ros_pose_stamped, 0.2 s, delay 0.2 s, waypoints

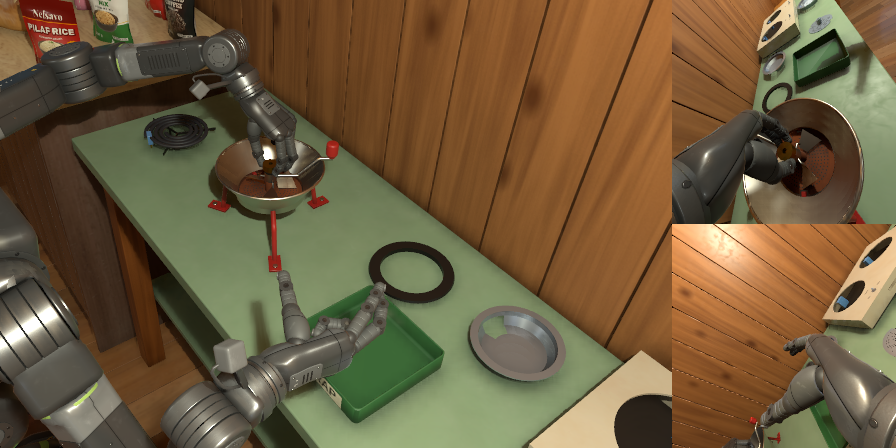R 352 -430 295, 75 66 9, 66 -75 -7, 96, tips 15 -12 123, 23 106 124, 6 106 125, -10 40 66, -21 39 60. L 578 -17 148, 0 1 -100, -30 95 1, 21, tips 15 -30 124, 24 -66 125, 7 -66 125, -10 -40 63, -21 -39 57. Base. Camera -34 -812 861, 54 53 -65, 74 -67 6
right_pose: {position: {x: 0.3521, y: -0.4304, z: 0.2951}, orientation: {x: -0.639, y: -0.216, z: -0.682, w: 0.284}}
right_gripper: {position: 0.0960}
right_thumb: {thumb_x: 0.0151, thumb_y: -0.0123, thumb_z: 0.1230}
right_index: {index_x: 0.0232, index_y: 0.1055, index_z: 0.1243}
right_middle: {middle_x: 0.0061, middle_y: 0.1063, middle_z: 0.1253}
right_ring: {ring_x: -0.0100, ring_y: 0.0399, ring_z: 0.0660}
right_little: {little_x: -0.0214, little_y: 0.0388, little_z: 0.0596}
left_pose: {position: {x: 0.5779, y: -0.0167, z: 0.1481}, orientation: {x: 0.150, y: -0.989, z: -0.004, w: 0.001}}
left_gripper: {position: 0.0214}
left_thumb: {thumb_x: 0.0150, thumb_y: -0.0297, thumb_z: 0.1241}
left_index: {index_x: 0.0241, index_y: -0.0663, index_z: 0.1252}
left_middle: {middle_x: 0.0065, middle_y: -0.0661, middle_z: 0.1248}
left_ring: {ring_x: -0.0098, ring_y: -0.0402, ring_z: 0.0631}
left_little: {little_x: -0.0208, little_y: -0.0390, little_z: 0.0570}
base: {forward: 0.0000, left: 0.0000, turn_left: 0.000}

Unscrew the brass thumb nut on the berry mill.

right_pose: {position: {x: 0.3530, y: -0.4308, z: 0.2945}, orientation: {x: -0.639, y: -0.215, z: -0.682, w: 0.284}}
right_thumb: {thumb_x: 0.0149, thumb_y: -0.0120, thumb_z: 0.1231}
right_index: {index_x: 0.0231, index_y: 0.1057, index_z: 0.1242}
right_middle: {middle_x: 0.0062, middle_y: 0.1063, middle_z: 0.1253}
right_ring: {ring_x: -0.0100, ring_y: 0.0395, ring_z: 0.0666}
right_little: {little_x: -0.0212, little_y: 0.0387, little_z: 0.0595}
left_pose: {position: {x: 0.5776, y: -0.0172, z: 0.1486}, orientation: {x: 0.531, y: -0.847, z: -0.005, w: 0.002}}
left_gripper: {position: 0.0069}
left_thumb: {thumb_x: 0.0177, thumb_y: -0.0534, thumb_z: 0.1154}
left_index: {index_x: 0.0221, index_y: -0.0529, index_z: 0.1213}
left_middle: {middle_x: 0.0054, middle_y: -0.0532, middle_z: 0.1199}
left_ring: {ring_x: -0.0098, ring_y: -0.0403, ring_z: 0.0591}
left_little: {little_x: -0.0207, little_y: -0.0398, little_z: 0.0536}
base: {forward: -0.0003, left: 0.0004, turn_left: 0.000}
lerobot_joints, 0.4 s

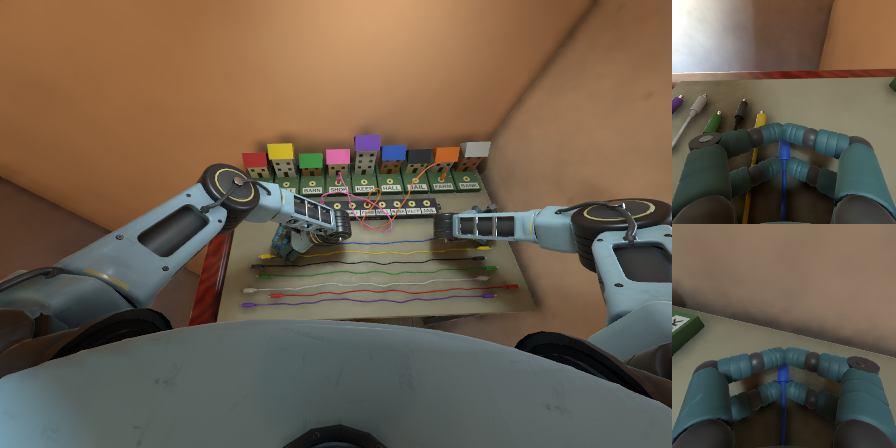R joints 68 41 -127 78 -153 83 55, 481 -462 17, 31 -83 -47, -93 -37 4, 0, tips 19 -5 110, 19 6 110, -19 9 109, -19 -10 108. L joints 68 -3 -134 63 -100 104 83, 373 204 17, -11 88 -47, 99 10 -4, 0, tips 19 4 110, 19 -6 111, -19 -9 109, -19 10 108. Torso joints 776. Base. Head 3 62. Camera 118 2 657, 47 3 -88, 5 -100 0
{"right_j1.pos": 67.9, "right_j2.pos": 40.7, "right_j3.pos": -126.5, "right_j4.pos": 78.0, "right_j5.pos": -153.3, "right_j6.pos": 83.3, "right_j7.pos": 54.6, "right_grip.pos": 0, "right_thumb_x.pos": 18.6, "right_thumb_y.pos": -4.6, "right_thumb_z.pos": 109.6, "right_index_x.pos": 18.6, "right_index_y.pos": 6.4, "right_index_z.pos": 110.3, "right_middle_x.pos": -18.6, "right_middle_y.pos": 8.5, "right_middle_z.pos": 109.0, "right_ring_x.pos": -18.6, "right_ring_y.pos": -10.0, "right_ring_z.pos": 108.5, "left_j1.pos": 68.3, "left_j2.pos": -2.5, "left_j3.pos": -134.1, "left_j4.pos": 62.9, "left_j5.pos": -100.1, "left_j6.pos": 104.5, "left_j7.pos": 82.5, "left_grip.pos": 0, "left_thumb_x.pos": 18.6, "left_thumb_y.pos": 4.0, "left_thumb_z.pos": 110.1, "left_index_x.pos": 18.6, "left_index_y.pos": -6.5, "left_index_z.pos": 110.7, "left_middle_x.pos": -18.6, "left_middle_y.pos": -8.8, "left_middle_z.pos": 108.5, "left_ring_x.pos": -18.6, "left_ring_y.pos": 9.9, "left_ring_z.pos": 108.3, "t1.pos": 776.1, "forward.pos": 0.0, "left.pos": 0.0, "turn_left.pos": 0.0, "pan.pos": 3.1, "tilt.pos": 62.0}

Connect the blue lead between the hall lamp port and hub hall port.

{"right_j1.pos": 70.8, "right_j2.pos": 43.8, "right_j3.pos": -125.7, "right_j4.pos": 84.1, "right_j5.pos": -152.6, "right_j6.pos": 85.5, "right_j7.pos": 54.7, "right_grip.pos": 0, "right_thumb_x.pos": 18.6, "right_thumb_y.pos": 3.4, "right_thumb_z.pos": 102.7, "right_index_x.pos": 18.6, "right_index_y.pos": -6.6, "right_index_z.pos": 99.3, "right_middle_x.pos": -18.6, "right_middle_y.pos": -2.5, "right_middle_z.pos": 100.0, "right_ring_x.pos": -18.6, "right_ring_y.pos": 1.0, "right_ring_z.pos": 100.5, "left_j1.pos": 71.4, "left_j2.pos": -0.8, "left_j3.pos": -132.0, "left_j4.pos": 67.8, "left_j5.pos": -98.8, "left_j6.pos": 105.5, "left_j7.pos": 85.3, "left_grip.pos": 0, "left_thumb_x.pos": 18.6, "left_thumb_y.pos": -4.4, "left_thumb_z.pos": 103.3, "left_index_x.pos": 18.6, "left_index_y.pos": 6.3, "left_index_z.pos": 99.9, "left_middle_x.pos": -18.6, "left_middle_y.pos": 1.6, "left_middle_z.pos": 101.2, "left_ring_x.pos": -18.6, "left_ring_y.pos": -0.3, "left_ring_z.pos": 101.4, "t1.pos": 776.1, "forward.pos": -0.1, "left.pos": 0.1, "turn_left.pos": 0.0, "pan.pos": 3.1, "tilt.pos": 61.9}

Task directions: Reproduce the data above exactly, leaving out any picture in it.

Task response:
ros_pose_stamped, 0.2 s, delay 0.2 s, waypoints

R 352 -430 295, 75 66 9, 66 -75 -7, 96, tips 15 -12 123, 23 106 124, 6 106 125, -10 40 66, -21 39 60. L 578 -17 148, 0 1 -100, -30 95 1, 21, tips 15 -30 124, 24 -66 125, 7 -66 125, -10 -40 63, -21 -39 57. Base. Camera -34 -812 861, 54 53 -65, 74 -67 6
right_pose: {position: {x: 0.3521, y: -0.4304, z: 0.2951}, orientation: {x: -0.639, y: -0.216, z: -0.682, w: 0.284}}
right_gripper: {position: 0.0960}
right_thumb: {thumb_x: 0.0151, thumb_y: -0.0123, thumb_z: 0.1230}
right_index: {index_x: 0.0232, index_y: 0.1055, index_z: 0.1243}
right_middle: {middle_x: 0.0061, middle_y: 0.1063, middle_z: 0.1253}
right_ring: {ring_x: -0.0100, ring_y: 0.0399, ring_z: 0.0660}
right_little: {little_x: -0.0214, little_y: 0.0388, little_z: 0.0596}
left_pose: {position: {x: 0.5779, y: -0.0167, z: 0.1481}, orientation: {x: 0.150, y: -0.989, z: -0.004, w: 0.001}}
left_gripper: {position: 0.0214}
left_thumb: {thumb_x: 0.0150, thumb_y: -0.0297, thumb_z: 0.1241}
left_index: {index_x: 0.0241, index_y: -0.0663, index_z: 0.1252}
left_middle: {middle_x: 0.0065, middle_y: -0.0661, middle_z: 0.1248}
left_ring: {ring_x: -0.0098, ring_y: -0.0402, ring_z: 0.0631}
left_little: {little_x: -0.0208, little_y: -0.0390, little_z: 0.0570}
base: {forward: 0.0000, left: 0.0000, turn_left: 0.000}

Unscrew the brass thumb nut on the berry mill.

right_pose: {position: {x: 0.3530, y: -0.4308, z: 0.2945}, orientation: {x: -0.639, y: -0.215, z: -0.682, w: 0.284}}
right_thumb: {thumb_x: 0.0149, thumb_y: -0.0120, thumb_z: 0.1231}
right_index: {index_x: 0.0231, index_y: 0.1057, index_z: 0.1242}
right_middle: {middle_x: 0.0062, middle_y: 0.1063, middle_z: 0.1253}
right_ring: {ring_x: -0.0100, ring_y: 0.0395, ring_z: 0.0666}
right_little: {little_x: -0.0212, little_y: 0.0387, little_z: 0.0595}
left_pose: {position: {x: 0.5776, y: -0.0172, z: 0.1486}, orientation: {x: 0.531, y: -0.847, z: -0.005, w: 0.002}}
left_gripper: {position: 0.0069}
left_thumb: {thumb_x: 0.0177, thumb_y: -0.0534, thumb_z: 0.1154}
left_index: {index_x: 0.0221, index_y: -0.0529, index_z: 0.1213}
left_middle: {middle_x: 0.0054, middle_y: -0.0532, middle_z: 0.1199}
left_ring: {ring_x: -0.0098, ring_y: -0.0403, ring_z: 0.0591}
left_little: {little_x: -0.0207, little_y: -0.0398, little_z: 0.0536}
base: {forward: -0.0003, left: 0.0004, turn_left: 0.000}
lerobot_joints, 0.4 s

R joints 68 41 -127 78 -153 83 55, 481 -462 17, 31 -83 -47, -93 -37 4, 0, tips 19 -5 110, 19 6 110, -19 9 109, -19 -10 108. L joints 68 -3 -134 63 -100 104 83, 373 204 17, -11 88 -47, 99 10 -4, 0, tips 19 4 110, 19 -6 111, -19 -9 109, -19 10 108. Torso joints 776. Base. Head 3 62. Camera 118 2 657, 47 3 -88, 5 -100 0
{"right_j1.pos": 67.9, "right_j2.pos": 40.7, "right_j3.pos": -126.5, "right_j4.pos": 78.0, "right_j5.pos": -153.3, "right_j6.pos": 83.3, "right_j7.pos": 54.6, "right_grip.pos": 0, "right_thumb_x.pos": 18.6, "right_thumb_y.pos": -4.6, "right_thumb_z.pos": 109.6, "right_index_x.pos": 18.6, "right_index_y.pos": 6.4, "right_index_z.pos": 110.3, "right_middle_x.pos": -18.6, "right_middle_y.pos": 8.5, "right_middle_z.pos": 109.0, "right_ring_x.pos": -18.6, "right_ring_y.pos": -10.0, "right_ring_z.pos": 108.5, "left_j1.pos": 68.3, "left_j2.pos": -2.5, "left_j3.pos": -134.1, "left_j4.pos": 62.9, "left_j5.pos": -100.1, "left_j6.pos": 104.5, "left_j7.pos": 82.5, "left_grip.pos": 0, "left_thumb_x.pos": 18.6, "left_thumb_y.pos": 4.0, "left_thumb_z.pos": 110.1, "left_index_x.pos": 18.6, "left_index_y.pos": -6.5, "left_index_z.pos": 110.7, "left_middle_x.pos": -18.6, "left_middle_y.pos": -8.8, "left_middle_z.pos": 108.5, "left_ring_x.pos": -18.6, "left_ring_y.pos": 9.9, "left_ring_z.pos": 108.3, "t1.pos": 776.1, "forward.pos": 0.0, "left.pos": 0.0, "turn_left.pos": 0.0, "pan.pos": 3.1, "tilt.pos": 62.0}

Connect the blue lead between the hall lamp port and hub hall port.

{"right_j1.pos": 70.8, "right_j2.pos": 43.8, "right_j3.pos": -125.7, "right_j4.pos": 84.1, "right_j5.pos": -152.6, "right_j6.pos": 85.5, "right_j7.pos": 54.7, "right_grip.pos": 0, "right_thumb_x.pos": 18.6, "right_thumb_y.pos": 3.4, "right_thumb_z.pos": 102.7, "right_index_x.pos": 18.6, "right_index_y.pos": -6.6, "right_index_z.pos": 99.3, "right_middle_x.pos": -18.6, "right_middle_y.pos": -2.5, "right_middle_z.pos": 100.0, "right_ring_x.pos": -18.6, "right_ring_y.pos": 1.0, "right_ring_z.pos": 100.5, "left_j1.pos": 71.4, "left_j2.pos": -0.8, "left_j3.pos": -132.0, "left_j4.pos": 67.8, "left_j5.pos": -98.8, "left_j6.pos": 105.5, "left_j7.pos": 85.3, "left_grip.pos": 0, "left_thumb_x.pos": 18.6, "left_thumb_y.pos": -4.4, "left_thumb_z.pos": 103.3, "left_index_x.pos": 18.6, "left_index_y.pos": 6.3, "left_index_z.pos": 99.9, "left_middle_x.pos": -18.6, "left_middle_y.pos": 1.6, "left_middle_z.pos": 101.2, "left_ring_x.pos": -18.6, "left_ring_y.pos": -0.3, "left_ring_z.pos": 101.4, "t1.pos": 776.1, "forward.pos": -0.1, "left.pos": 0.1, "turn_left.pos": 0.0, "pan.pos": 3.1, "tilt.pos": 61.9}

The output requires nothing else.